Invented in 1968 by Peter Hart, Nils Nilsson, and Bertram Raphael at Stanford Research Institute.
It's the standard pathfinding algorithm in games, robotics, and navigation.
The Family of Search Algorithms
A* doesn't exist in isolation — it's the final step in a natural progression:
1. Breadth-First Search (BFS)
Explores in all directions equally. Like dropping a stone in water — the frontier
expands as a ring. Finds shortest path when all moves cost the same.
frontier: int[] = [] # FIFO — first in, first out
ds_push(frontier, start)
came_from[start] = -1
while len(frontier) > 0
current := frontier[0]
# shift front (dequeue)
for i in 0..<len(frontier) - 1
frontier[i] = frontier[i + 1]
ds_pop(frontier)
for d in 0..<8
nx := current_x + DX[d]
ny := current_y + DY[d]
ni := to_index(nx, ny)
if came_from[ni] == -2 # not visited
ds_push(frontier, ni)
came_from[ni] = current
- Guarantees: shortest path (uniform cost)

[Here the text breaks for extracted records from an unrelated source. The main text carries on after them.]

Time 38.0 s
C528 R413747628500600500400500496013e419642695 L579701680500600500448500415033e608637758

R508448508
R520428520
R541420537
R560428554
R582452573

- Problem: explores everything — slow when you know where the goal is
2. Dijkstra's Algorithm (1956)
Like BFS, but handles different movement costs (roads vs mud vs mountains).
Uses a priority queue ordered by actual cost from start.
# open set as Node[] with f = cost_so_far (no heuristic)
open: Node[] = []
ds_push(open, Node { x: sx, y: sy, f: 0 })
cost_so_far[to_index(sx, sy)] = 0
while len(open) > 0
# find node with lowest f (cost_so_far)
best := 0
for bi in 1..<len(open)
if open[bi].f < open[best].f
best = bi
cur := open[best]
open[best] = open[len(open) - 1]
ds_pop(open)
ci := to_index(cur.x, cur.y)
for d in 0..<8
nx := cur.x + DX[d]
ny := cur.y + DY[d]
ni := to_index(nx, ny)
new_cost := cost_so_far[ci] + move_cost(ci, ni)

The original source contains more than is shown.